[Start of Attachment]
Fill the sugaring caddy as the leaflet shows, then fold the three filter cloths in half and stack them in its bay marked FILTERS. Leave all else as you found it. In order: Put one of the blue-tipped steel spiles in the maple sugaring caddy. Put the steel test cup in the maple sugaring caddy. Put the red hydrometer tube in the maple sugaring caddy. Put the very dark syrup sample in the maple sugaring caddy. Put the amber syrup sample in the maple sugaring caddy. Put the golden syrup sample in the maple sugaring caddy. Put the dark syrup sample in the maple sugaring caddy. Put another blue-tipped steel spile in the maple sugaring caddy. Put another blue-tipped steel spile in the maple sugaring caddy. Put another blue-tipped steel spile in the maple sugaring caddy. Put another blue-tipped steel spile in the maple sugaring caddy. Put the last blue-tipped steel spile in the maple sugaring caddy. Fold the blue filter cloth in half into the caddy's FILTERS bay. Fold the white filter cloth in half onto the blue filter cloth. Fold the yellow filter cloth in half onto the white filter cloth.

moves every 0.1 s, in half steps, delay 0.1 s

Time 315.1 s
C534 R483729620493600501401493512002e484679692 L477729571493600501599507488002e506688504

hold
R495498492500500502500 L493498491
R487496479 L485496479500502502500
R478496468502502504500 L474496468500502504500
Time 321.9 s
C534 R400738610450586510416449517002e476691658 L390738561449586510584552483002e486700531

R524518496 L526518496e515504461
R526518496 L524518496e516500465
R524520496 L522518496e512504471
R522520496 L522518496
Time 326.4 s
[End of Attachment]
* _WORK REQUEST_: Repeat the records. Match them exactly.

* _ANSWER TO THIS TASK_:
Fill the sugaring caddy as the leaflet shows, then fold the three filter cloths in half and stack them in its bay marked FILTERS. Leave all else as you found it. In order: Put one of the blue-tipped steel spiles in the maple sugaring caddy. Put the steel test cup in the maple sugaring caddy. Put the red hydrometer tube in the maple sugaring caddy. Put the very dark syrup sample in the maple sugaring caddy. Put the amber syrup sample in the maple sugaring caddy. Put the golden syrup sample in the maple sugaring caddy. Put the dark syrup sample in the maple sugaring caddy. Put another blue-tipped steel spile in the maple sugaring caddy. Put another blue-tipped steel spile in the maple sugaring caddy. Put another blue-tipped steel spile in the maple sugaring caddy. Put another blue-tipped steel spile in the maple sugaring caddy. Put the last blue-tipped steel spile in the maple sugaring caddy. Fold the blue filter cloth in half into the caddy's FILTERS bay. Fold the white filter cloth in half onto the blue filter cloth. Fold the yellow filter cloth in half onto the white filter cloth.

moves every 0.1 s, in half steps, delay 0.1 s

Time 315.1 s
C534 R483729620493600501401493512002e484679692 L477729571493600501599507488002e506688504

hold
R495498492500500502500 L493498491
R487496479 L485496479500502502500
R478496468502502504500 L474496468500502504500
Time 321.9 s
C534 R400738610450586510416449517002e476691658 L390738561449586510584552483002e486700531

R524518496 L526518496e515504461
R526518496 L524518496e516500465
R524520496 L522518496e512504471
R522520496 L522518496
Time 326.4 s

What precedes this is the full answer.